Single-molecule imaging approaches allow today’s researchers to follow the movement, interactions and conformational dynamics of single molecules in real-time, thus to provide novel insights into complex biochemical systems that have remained masked in traditional averaging data approaches. In this article, Prof. Fierz explains how the combination of such fluorescence imaging methods provides an unprecedented view of chromatin dynamics.
Cellular processes involve the collective action of large ensembles of macromolecules, resulting in emergent properties that cannot be gleaned from the study of individual molecules. The ability to observe individual molecules within such complex ensembles however provides novel means to study dynamic biochemical processes.

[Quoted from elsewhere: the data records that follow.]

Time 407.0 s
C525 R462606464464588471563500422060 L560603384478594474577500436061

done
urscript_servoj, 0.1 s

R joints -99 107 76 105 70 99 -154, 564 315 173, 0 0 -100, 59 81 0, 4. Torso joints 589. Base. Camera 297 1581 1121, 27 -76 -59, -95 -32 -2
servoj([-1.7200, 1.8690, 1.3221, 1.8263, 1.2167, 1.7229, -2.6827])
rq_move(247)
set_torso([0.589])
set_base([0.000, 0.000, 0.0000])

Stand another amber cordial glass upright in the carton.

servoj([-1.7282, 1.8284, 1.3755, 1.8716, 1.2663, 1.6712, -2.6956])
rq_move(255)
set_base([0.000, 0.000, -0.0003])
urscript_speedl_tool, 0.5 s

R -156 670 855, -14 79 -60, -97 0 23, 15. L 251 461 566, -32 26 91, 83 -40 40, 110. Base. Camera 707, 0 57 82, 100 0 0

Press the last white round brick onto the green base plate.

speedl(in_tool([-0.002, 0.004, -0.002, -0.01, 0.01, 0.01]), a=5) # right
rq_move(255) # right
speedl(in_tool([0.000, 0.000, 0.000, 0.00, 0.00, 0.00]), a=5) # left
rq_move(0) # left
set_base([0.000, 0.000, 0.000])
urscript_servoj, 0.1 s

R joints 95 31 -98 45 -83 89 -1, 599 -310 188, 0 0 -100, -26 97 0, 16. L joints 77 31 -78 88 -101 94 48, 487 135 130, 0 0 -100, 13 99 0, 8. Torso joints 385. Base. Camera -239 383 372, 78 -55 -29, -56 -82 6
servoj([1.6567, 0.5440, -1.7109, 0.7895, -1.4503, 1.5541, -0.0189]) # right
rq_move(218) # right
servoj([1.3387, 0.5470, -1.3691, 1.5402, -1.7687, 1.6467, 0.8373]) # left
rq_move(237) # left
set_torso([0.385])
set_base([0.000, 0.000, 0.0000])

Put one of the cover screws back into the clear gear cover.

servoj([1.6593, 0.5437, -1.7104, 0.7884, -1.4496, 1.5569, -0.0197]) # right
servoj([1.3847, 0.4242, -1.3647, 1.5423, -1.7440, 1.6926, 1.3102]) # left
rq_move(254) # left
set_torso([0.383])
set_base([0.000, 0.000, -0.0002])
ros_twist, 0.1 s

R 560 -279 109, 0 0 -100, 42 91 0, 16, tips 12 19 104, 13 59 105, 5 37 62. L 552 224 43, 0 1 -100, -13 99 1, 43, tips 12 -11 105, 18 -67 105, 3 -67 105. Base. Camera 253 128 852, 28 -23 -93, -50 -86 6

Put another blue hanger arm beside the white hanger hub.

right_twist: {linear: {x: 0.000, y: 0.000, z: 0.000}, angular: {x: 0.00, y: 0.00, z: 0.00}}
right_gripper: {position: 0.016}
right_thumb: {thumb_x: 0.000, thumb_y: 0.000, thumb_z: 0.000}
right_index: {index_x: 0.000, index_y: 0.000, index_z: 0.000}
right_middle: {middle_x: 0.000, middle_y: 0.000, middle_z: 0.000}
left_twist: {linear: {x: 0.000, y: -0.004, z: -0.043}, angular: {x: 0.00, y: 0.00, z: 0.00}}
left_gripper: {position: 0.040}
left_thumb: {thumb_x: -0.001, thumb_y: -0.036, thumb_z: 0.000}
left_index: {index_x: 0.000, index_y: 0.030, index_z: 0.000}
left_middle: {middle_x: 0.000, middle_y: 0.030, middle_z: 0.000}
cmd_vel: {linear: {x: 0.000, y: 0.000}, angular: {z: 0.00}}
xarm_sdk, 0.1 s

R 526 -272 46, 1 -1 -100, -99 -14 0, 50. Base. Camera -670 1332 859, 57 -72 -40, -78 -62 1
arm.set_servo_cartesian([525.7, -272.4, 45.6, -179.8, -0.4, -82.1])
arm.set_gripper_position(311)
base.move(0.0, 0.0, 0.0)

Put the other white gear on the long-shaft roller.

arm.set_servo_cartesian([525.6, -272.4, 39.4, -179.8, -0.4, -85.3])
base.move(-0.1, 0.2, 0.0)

In the Fierz lab, we study the function of chromatin, the nucleoprotein complex organizing the eukaryotic genome. The molecular components of chromatin include the histone proteins and DNA segments making up nucleosomes, as well as the associated architectural and regulatory proteins. Together, they form a complex system controlling gene expression, cell inheritance and differentiation. Moreover, chromatin is highly dynamic and structurally heterogeneous, rendering detailed molecular studies difficult. Thus, we develop simplified model systems combining protein chemistry (to assemble defined chromatin segments) with single-molecule fluorescence measurements. Together these methods allow us to observe chromatin structure, dynamics and biochemistry in mechanistic detail.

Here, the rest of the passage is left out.